Entry, descent, and landing utilized a sky crane touchdown system. Due to the large size of the rover (900 kg), it could not use airbags like the Mars Exploration Rovers. The sky crane system placed the rover on its wheels, ready to begin surface operations. An animation of the landing can be found here.
The rover landed in northwestern Gale Crater, which is a 154 km diameter crater with a central mountain of sedimentary strata over 5 km high. The lower portion is made up of interbedded sulfates and phyllosilicates, suggesting that deposition occurred during changing environmental conditions. The Gale mound may be the surviving remnant of an extensive sequence of deposits observed over a widespread region.
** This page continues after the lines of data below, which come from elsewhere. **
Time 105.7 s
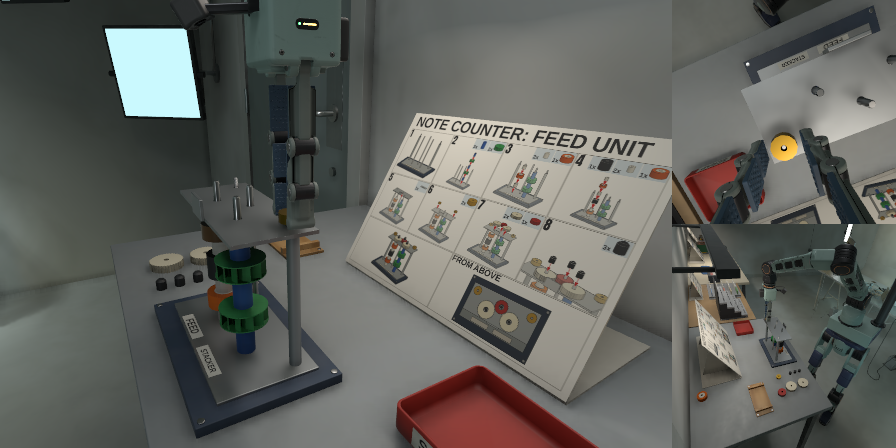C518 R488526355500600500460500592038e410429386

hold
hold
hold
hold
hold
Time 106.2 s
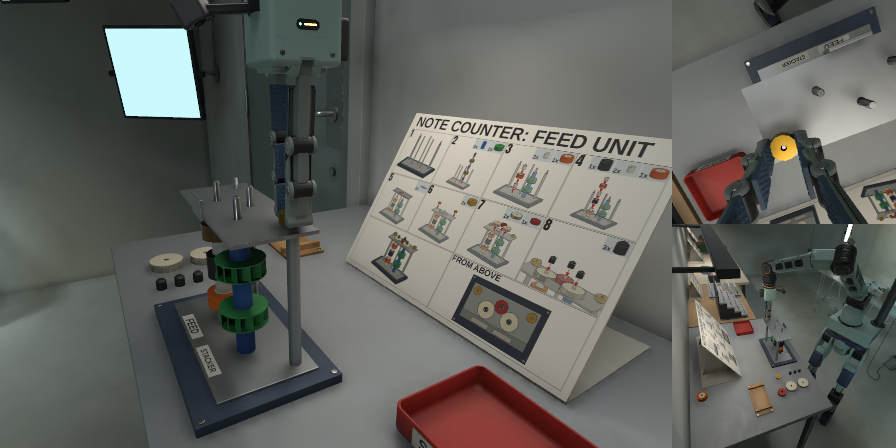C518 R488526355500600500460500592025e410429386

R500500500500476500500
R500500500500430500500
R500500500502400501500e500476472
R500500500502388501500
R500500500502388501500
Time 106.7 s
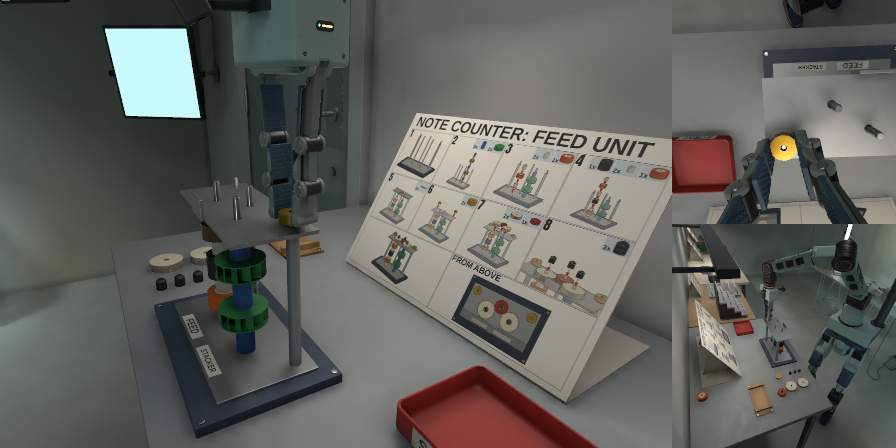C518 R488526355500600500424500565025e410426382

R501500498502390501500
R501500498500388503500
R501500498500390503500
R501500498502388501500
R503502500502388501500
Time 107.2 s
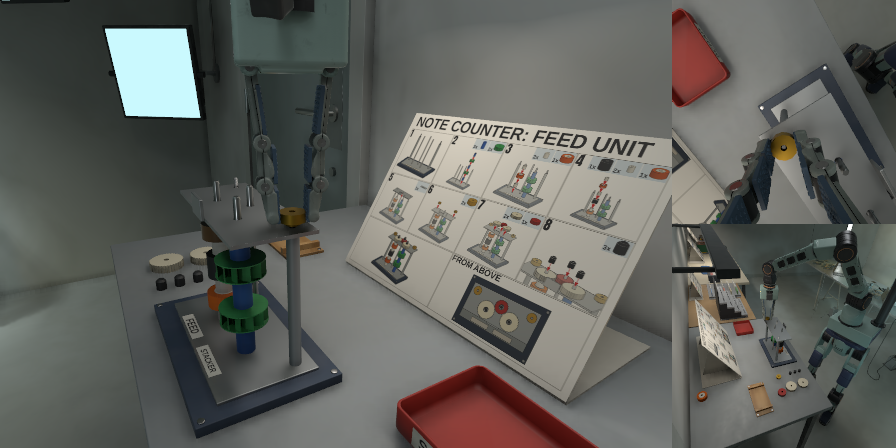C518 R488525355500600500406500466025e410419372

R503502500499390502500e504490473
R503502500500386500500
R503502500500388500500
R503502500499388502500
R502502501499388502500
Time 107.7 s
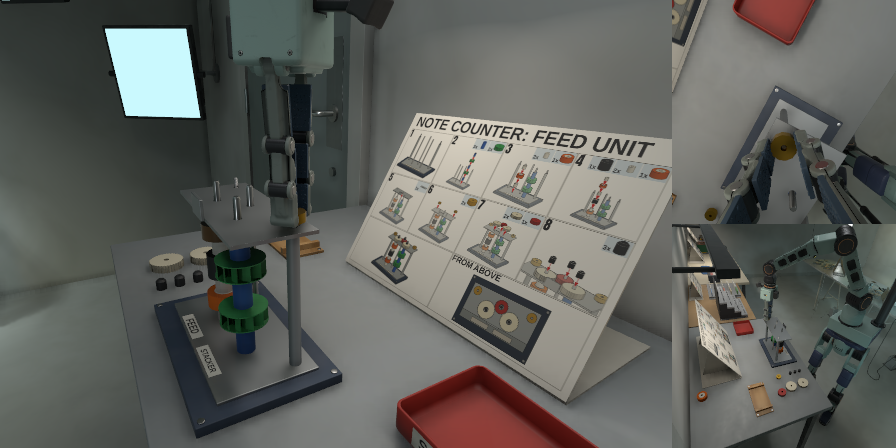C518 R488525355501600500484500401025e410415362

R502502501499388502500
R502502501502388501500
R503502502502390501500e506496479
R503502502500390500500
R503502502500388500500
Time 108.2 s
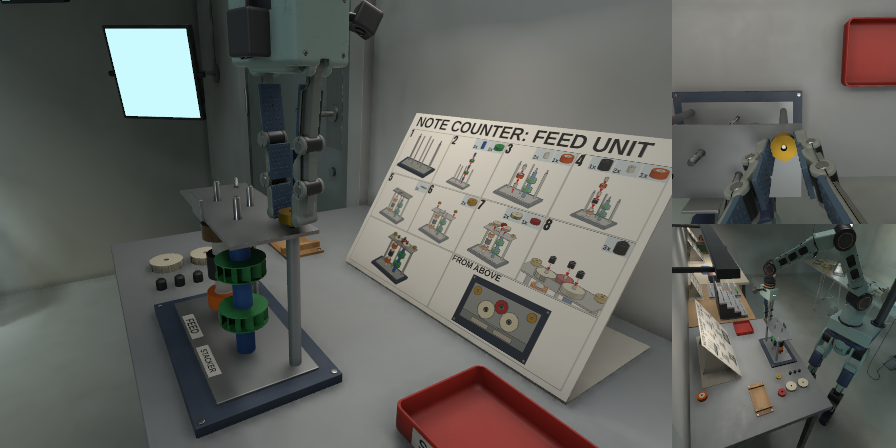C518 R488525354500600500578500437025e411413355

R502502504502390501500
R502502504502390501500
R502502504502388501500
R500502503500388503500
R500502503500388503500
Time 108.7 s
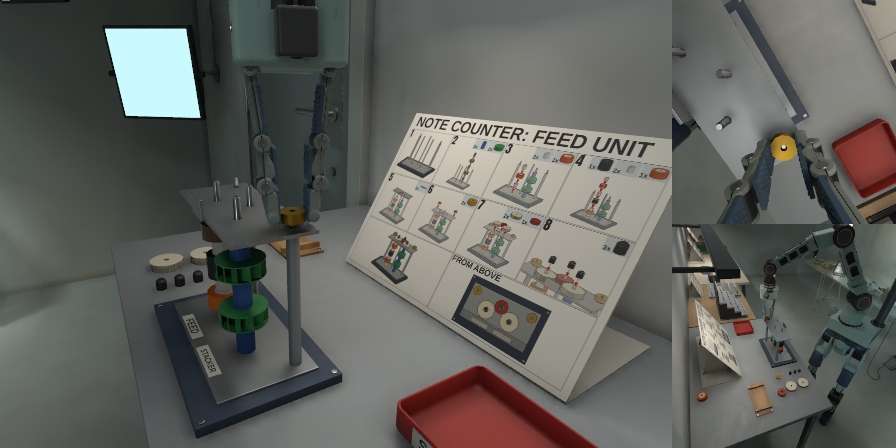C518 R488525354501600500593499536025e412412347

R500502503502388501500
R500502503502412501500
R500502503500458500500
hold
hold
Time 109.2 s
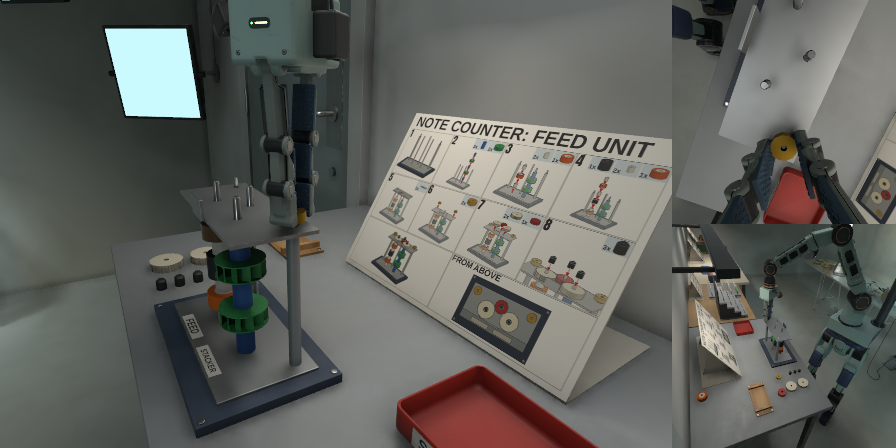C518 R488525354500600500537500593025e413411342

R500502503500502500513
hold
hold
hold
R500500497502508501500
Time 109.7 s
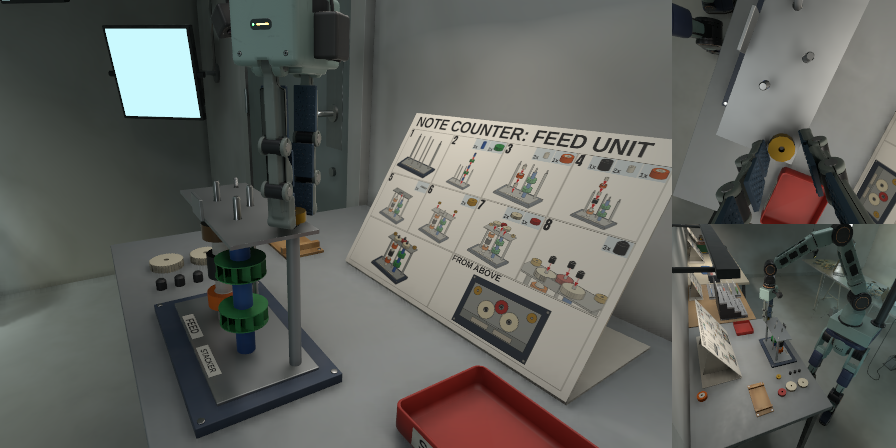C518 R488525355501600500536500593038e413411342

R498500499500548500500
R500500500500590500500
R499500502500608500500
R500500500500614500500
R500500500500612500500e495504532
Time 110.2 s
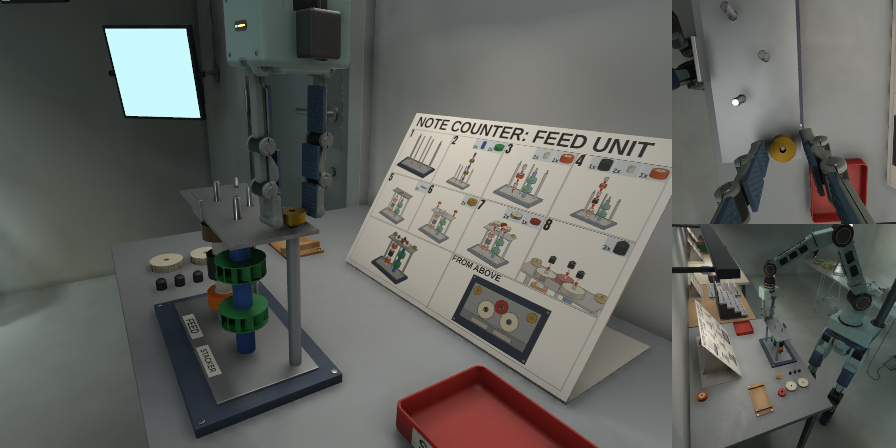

Exploring detailed stratigraphy of the lower mound is helping address MSL's overall goal of searching for habitable environments on Mars.
Curiosity successfully completed its primary mission in 2014, and celebrated its 10th anniversary in 2022. The rover has drilled 36 holes so far, traveled 30 km, and has had over 700 meters of elevation gain. In the first years of operations, Curiosity traversed over stream-rounded pebbles to a site where mud accumulated from an ancient lake. The mudstones drilled and analyzed yielded evidence for long-lived fresh water, the major elemental building blocks of life, and a source of chemical energy capable of sustaining microbial life.
Curiosity continues its traverse up the higher and younger strata of Mt. Sharp to study ancient environmental transitions and to identify habitable environments capable of preserving organic compounds. Recent findings and mission updates can be found here.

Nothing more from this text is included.